Заметив это, профессор держался тоже суховато и важно сидел в своем широком кресле перед статуэткой Фортуны, которая, склонясь, протягивала ему венок.
С минуту они молчали. Ветер шумно бросался на крыши домов и потрясал обнаженные ветки лип, а старые листья, вода и песок шуршали по плитам тротуаров.
— Погода не особенно приятная для дальнего путешествия, — вполголоса произнес директор банка.
— А вы собираетесь в дальнее путешествие?
— Ну да, я уезжаю в Карлсбад, как обычно.
— Но это ведь еще не скоро?
— Да нет; в этом году я хочу поехать в начале сезона: это дешевле. Времена приходят такие, что нам всем, и большим и малым, придется, учитывая будущее, сократить свои расходы.
— Ну нет, этому я не верю! — горячо воскликнул профессор. — Господи! Неужели еще от чего-то нужно отказываться? У нас ведь здесь, в этой глуши, и без того нет никаких развлечений, кроме непробудного пьянства: ни музыки, ни театра, ни общественных зрелищ! Нет! Нет! Не надо думать, что жизнь здесь станет еще более серой и тусклой! Уж скорее я поверю наступлению нового времени, когда жизнь станет и светлее и легче — и для богатых и для бедных!
— Будем надеяться, господин профессор! Приятно слышать от вас такие слова! Дай боже, чтобы ни оказались правы!
— Но посмотрите вокруг, Кристенсен! Посмотрите, как одно предприятие дает жизнь другому!
— Ну, положим, не все они в одинаково хорошем состоянии.
— Вы так полагаете?
— Я полагаю, например, что в текущем году нашей фабрике не хватит оборотного капитала.
— Оснований для опасений нет. У нас большие запасы продукции, и в случае реализации…
— В случае реализации мы понесем крупный убыток, — спокойно перебил директор банка. — Я знаю, что предприятие много задолжало вам; если вы очень терпеливый кредитор, то, конечно, рано или поздно деньги к вам вернутся, но…
— Моя уверенность в надежности «Фортуны» неограниченна, — отвечал профессор, хлопнув рукой по столу.

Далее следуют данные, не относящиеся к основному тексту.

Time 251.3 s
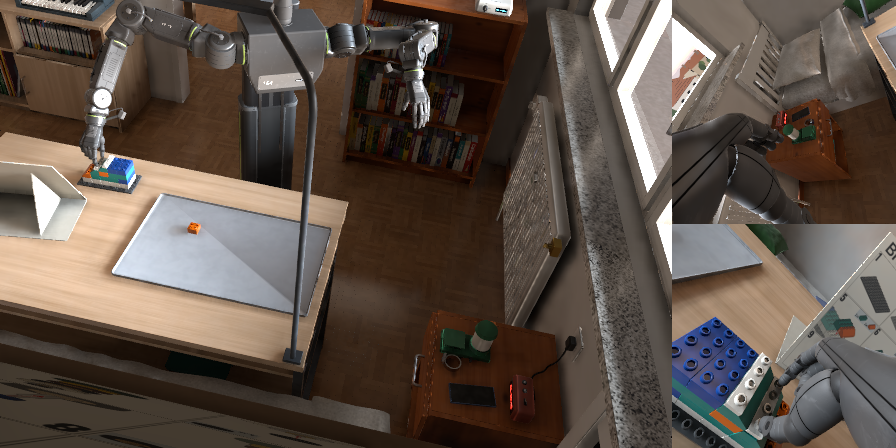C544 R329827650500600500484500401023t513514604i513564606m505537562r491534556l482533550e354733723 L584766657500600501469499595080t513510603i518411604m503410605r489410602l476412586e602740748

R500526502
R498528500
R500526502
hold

— Это неплохо; но если фабрика уплатит вам все, что вам должна, то дивиденд, конечно, не будет велик.
Профессор сделал нетерпеливое движение. Ему стоило большого труда с помощью Маркуссена вывести положительный баланс предприятия; но он скорее уж готов был рисковать своими собственными деньгами, чем допустить, что дела «Фортуны» пошли плохо под его руководством.
— Я боюсь, что на предстоящем заседании правления мы должны будем потребовать значительной доплаты по акциям, а это, без сомнения, ляжет на многих тяжелым бременем. У меня лично не менее пятнадцати акций, — вполголоса сказал директор банка.
— Нет! Это уж просто смешно! Вам, может быть, кажется, что у вас слишком много акций «Фортуны»?
— А не желаете ли купить хоть штучек пять?
— Купить? Ну что же! Ладно! Покупаю пять акций.
— Сколько дадите?
— At pari — по паритету.
— Хорошо! — сказал директор банка. — У меня каждая акция по тысяче крон. Сколько вы возьмете?
— О! Вам, вероятно, сегодня плохо спалось, Кристенсен! — засмеялся профессор несколько принужденно.
— Я никогда не сплю хорошо весной, — отвечал тот, поднимаясь, чтобы уходить.
На пороге профессор шутливо сказал:
— Вы получите свои акции обратно по той же цене, когда мы в будущем году уплатим десять процентов дивиденда!
— Спасибо! — с улыбкой ответил директор банка и вышел. Проходя по конторе, он обычным жестом облокачивался на столы и слегка посапывал; казалось, он вынюхивал, пахнет ли в воздухе настоящим, не фальшивым золотом.
Профессор Левдал снова уселся в кресло и огляделся. Как будто что-то вокруг него изменилось. Нет, все оставалось на прежних местах, за исключением одной лишь минутной стрелки, которая передвинулась на четверть часа; и все-таки ему казалось, что в комнате не то появилось что-то, чего раньше не было, не то какой-то предмет исчез.
Это была первая тень, которая прошла по его новой жизни. До сих пор все было хорошо; его успехам удивлялись, и сам он был уверен, что если уж он, Карстен Левдал, снизойдет до того, что станет торгашом, то, само собою разумеется, он во всех отношениях превзойдет туповатых лавочников, среди которых он живет.